Gabriel Garcia Marquez, Carlos Fuentes And Their Mexican-Jewish Western
Machismo has become a sort of catchall phrase for aggressive masculinity, but its original meaning refers to something more specific, stranger, and more dangerous. It is this latter definition that propels the action of the recently-resurrected 1966 film “Time to Die” that is playing at Film Forum through Thursday, September 21.
I’m not an expert, but I would imagine that one character’s description of his father as “the best with guns, women, and horses,” illustrates that idea rather well. Revealingly, the speaker’s father is long dead, having fallen victim to these proclivities.
The film’s protagonist is his killer, Juan Sayago, who eighteen years ago outdid his skill with guns. Having served his time, he returns to his sleepy, dust-laden hometown to find that the man’s sons intend to make him pay a still greater price. The younger son, Pedro Trueba, seems warmer and more reasonable, preparing for marriage to a local beauty. His brother Julian, however, is monomaniacal in his bloodlust. He maintains ramrod posture and dresses in the anachronistic garb of an autocratic rural don, attempting to goad our hero into challenging him. For his part, Sayago is peaceable and world weary, equally unwilling to flee or fight. “Honor’s not about making boasts,” he tells his oppressor, “and dignity comes only through suffering.”

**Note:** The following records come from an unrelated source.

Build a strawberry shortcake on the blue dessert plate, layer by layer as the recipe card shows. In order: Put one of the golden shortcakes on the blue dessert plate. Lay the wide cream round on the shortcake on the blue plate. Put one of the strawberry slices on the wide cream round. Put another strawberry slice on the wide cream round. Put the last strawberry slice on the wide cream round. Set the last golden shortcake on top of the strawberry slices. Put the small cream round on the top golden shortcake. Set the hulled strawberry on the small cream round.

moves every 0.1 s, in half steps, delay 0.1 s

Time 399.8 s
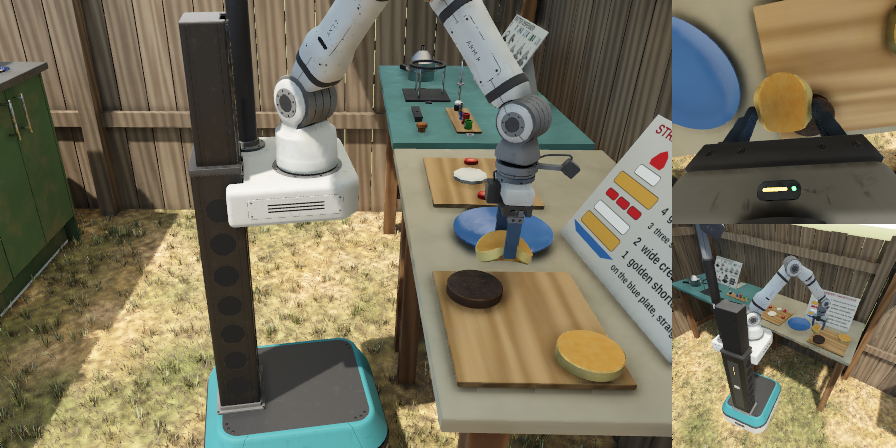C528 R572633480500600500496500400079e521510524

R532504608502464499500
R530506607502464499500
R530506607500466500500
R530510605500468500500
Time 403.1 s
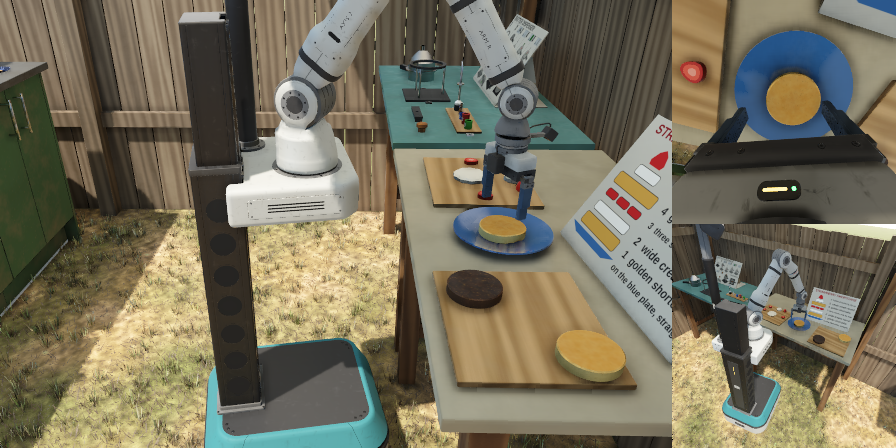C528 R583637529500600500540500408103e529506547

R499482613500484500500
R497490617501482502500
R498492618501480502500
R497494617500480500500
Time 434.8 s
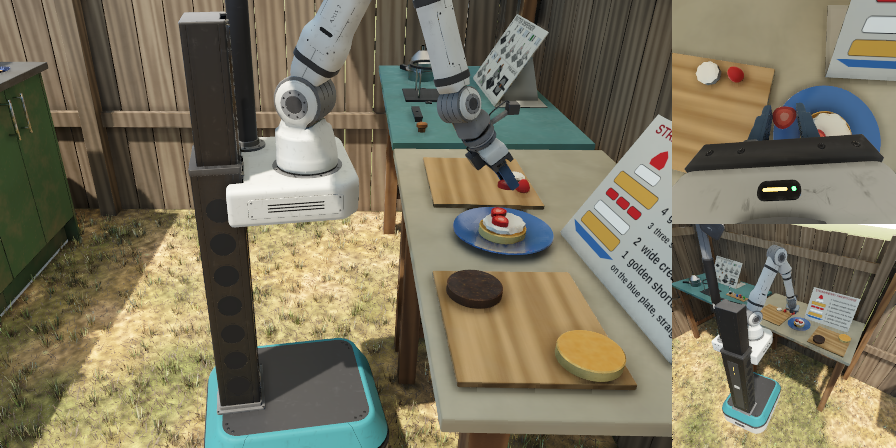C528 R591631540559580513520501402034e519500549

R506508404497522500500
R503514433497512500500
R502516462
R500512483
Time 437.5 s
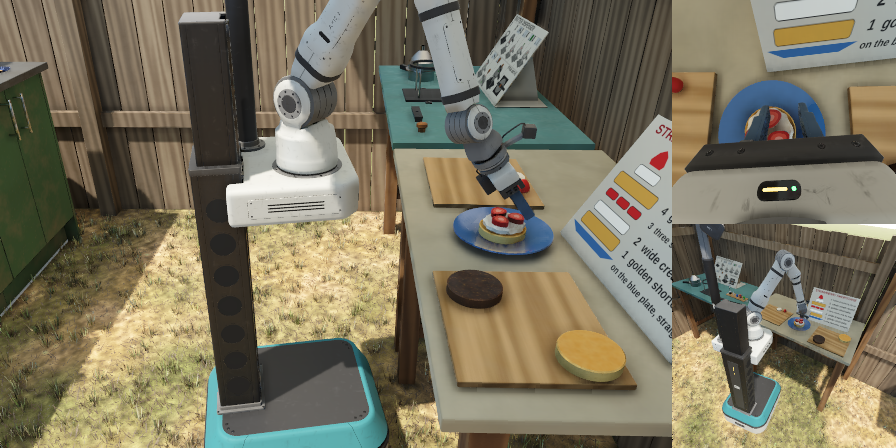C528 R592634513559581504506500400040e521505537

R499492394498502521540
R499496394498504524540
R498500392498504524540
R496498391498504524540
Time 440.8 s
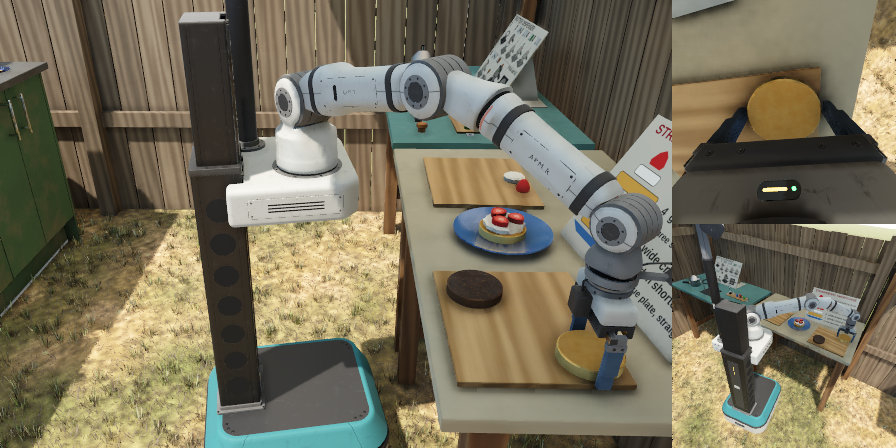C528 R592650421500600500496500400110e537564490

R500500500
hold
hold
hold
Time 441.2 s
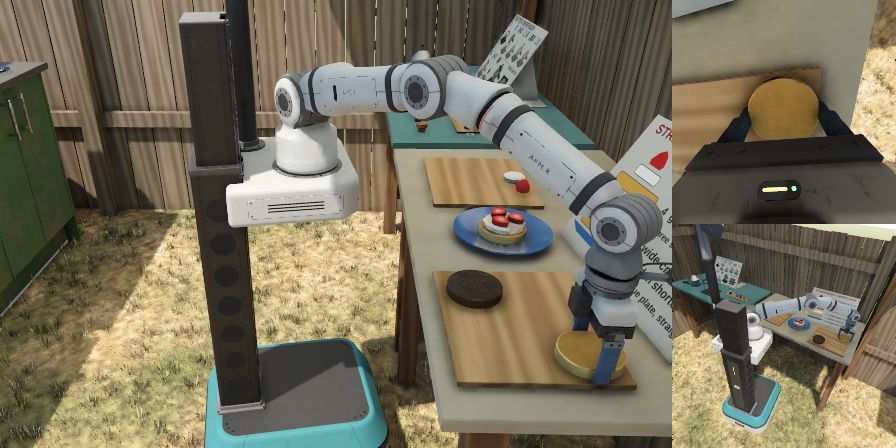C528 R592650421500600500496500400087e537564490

“Time to Die,” marked the debut of Jewish-Mexican filmmaker Arturo Ripstein, who was a mere 21 years old at the time of its production, kicking off an extraordinarily productive career (Ripstein remains active in his seventies). He had help from a legendary band of collaborators. The script was written by a then obscure Colombian novelist — and occasional film critic — named Gabriel Garcia Marquez, who in turn recruited his pal Carlos Fuentes. Actress Marga López, likely best known for her role in Luis Buñuel’s “Nazarin” (1959), plays the woman our protagonist was engaged to before he was sent away, while Sayago is portrayed by the ideally cast Jorge Martínez de Hoyos.

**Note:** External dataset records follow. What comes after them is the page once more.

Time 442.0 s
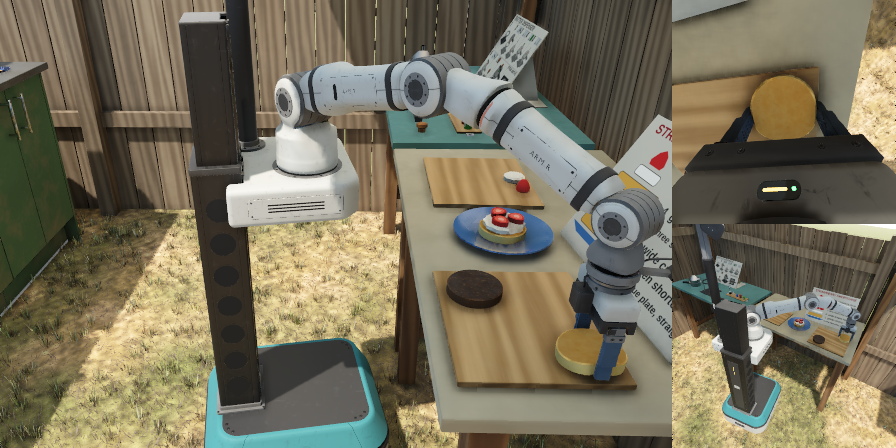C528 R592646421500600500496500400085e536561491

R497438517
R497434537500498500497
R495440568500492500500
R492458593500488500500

His hulking frame softened by the years, the kind-eyed Sayago invokes substantial pathos from the moment he appears in frame. In contrast to the violent bluster of the Trueba boys, the man formerly known as “bulletproof Juan Sayago” dons quaint reading glasses and shows off the knitting skills he developed in prison. As the film progresses, details emerge implying that Sayago’s crime may not have been murder, that Trueba the elder waged an extended, psychotic campaign of harassment and provocation.
So definitively does the film appear to cast in its lot with wizened experience over hotheaded youth, that it can seem at points like the young filmmaker is trying to compensate for his inexperience by explicitly disavowing it. Yet Marquez’s script — and by extension, Ripstein’s film — gradually becomes more complex. For the most part, the townspeople, from Sayago’s former fiancée to Pedro’s current one, attempt to convince the brothers to give up their quest for vengeance and Sayago to get out of town. Everyone seems to understand that their continued coexistence represents grim inevitability, represented by Marquez’s insistent repetition of the words “jail” and “graveyard,” except for the main characters. After a point, Sayago’s saintly refusal to fight or leave appears radically obstinate, even violent. The echoes of his past become impossible to ignore. After all, it takes two to duel.

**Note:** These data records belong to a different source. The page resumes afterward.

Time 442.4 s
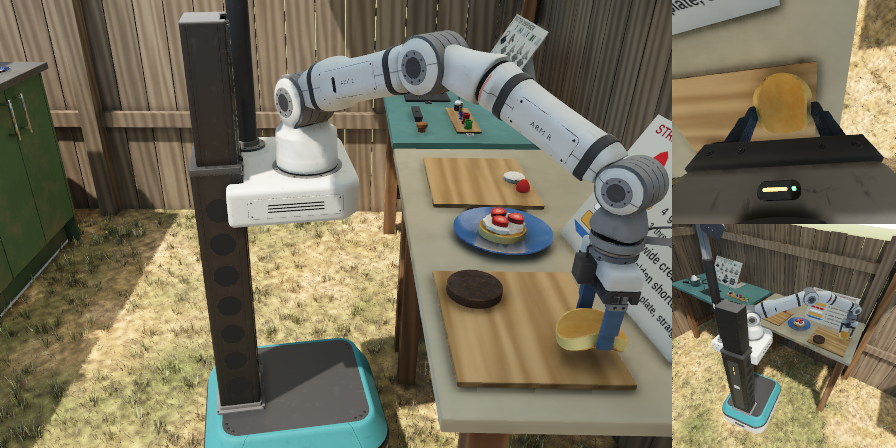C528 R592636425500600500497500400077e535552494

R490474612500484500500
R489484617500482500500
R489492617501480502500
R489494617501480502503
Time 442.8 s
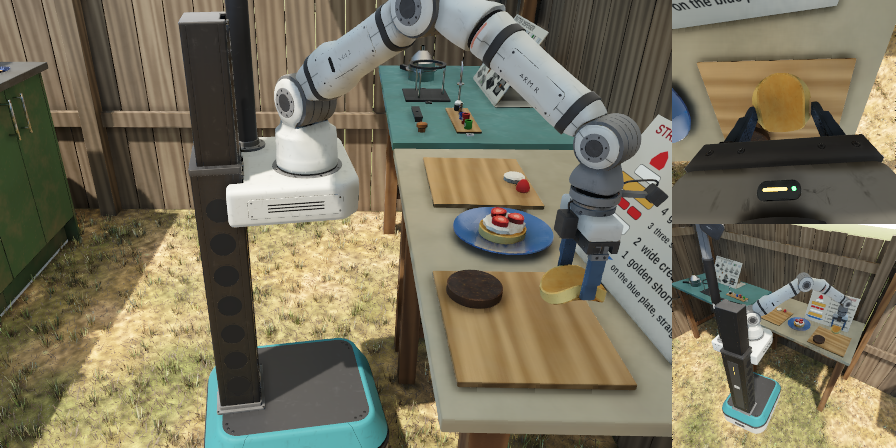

As the film progresses, the echoes and motifs of the script begin to dominate both the film and its characters. Ripstein eschews overtly expressive visual flourishes for a pragmatic, inescapable classicism, allowing the characters to move towards their destinies in the sober, unsympathetic light of day. Although firmly ensconced in the conventions and iconography of the western, the fatalism of the story recalls film noir, with Marquez’s script taking a painstaking pleasure in ensnaring the characters within the tendrils of their own pasts.
By its conclusion, we’re dealing with a film in many ways about determinism itself. Like in Greek tragedy, people can accept or fight against their fates, but the result will be the same. It’s there in the title: you can protest all you want, but it won’t make a difference when it’s time to die.